Apparently, Everyone Does Everything Incorrectly

Friday, October 3rd, 2008

My husband is a know-it-all. He can correct anyone or anything, and he doesn’t find that annoying, insecure, or at all offensive.

We were in my child’s karate class the other day. The teacher is like 35 and has studied karate for at least 15 years, um like probably 8 or 9 years LONGER than my husband studied wrestling…Notice I said wrestling, and NOT karate.

She said there are something like 15 “judo sweeps” they’ll learn, and she would teach them one of them during this particular class. I know nothing about martial arts or anything vaguely even related to sports or exercise, BUT I gather that a “judo sweep” is a judo move where you make another person fall down.

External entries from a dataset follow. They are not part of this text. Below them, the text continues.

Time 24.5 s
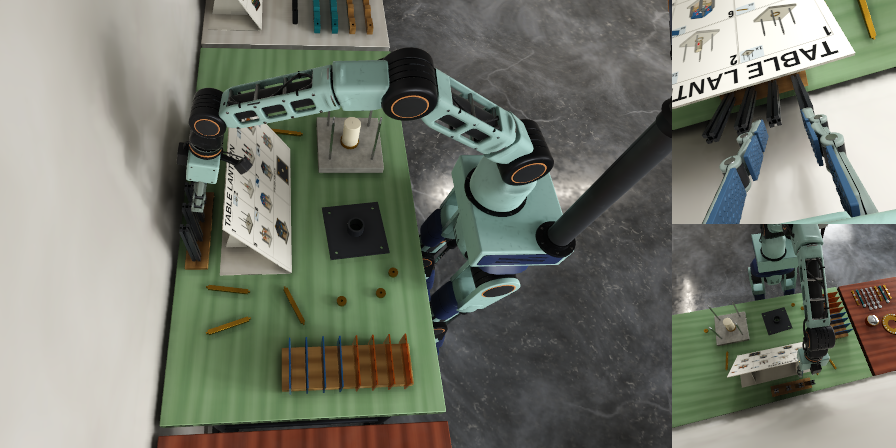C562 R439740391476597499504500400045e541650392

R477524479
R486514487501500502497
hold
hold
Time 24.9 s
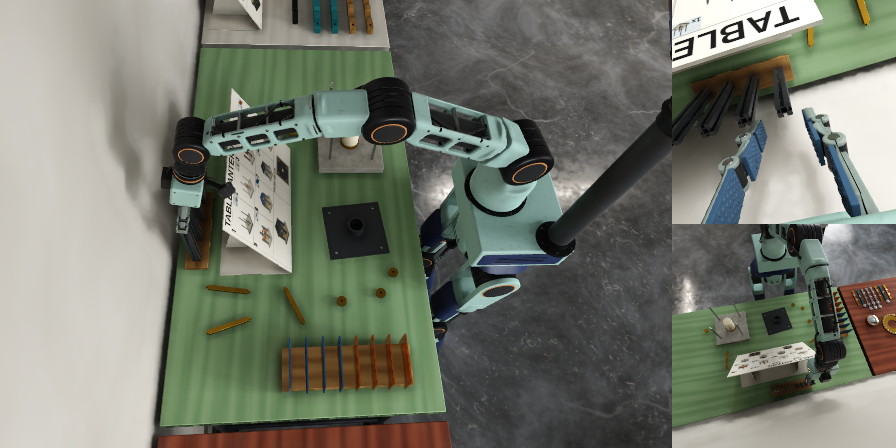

She explained and demonstrated the judo sweep, and my husband whispers to me, “Ha! That’s not the way to do that move.”

I was like, “Uhhh first of all  you never studied karate. Wrestling is not karate. Secondly, she said there are 15 judo sweeps. This is probably a different one than the one you’re thinking of.”

He responds, “Nope. I know all of them. This is the same one. I guess she’s doing it correctly, but I know a trick that she’s not teaching them.”

I said, “Dear, I’m sure she knows the ‘trick’ you know. She just doesn’t want to confuse the children.” What I really meant by this was, “Shut up, please.” But I didn’t want to hurt his feelings because I love him, despite things like this.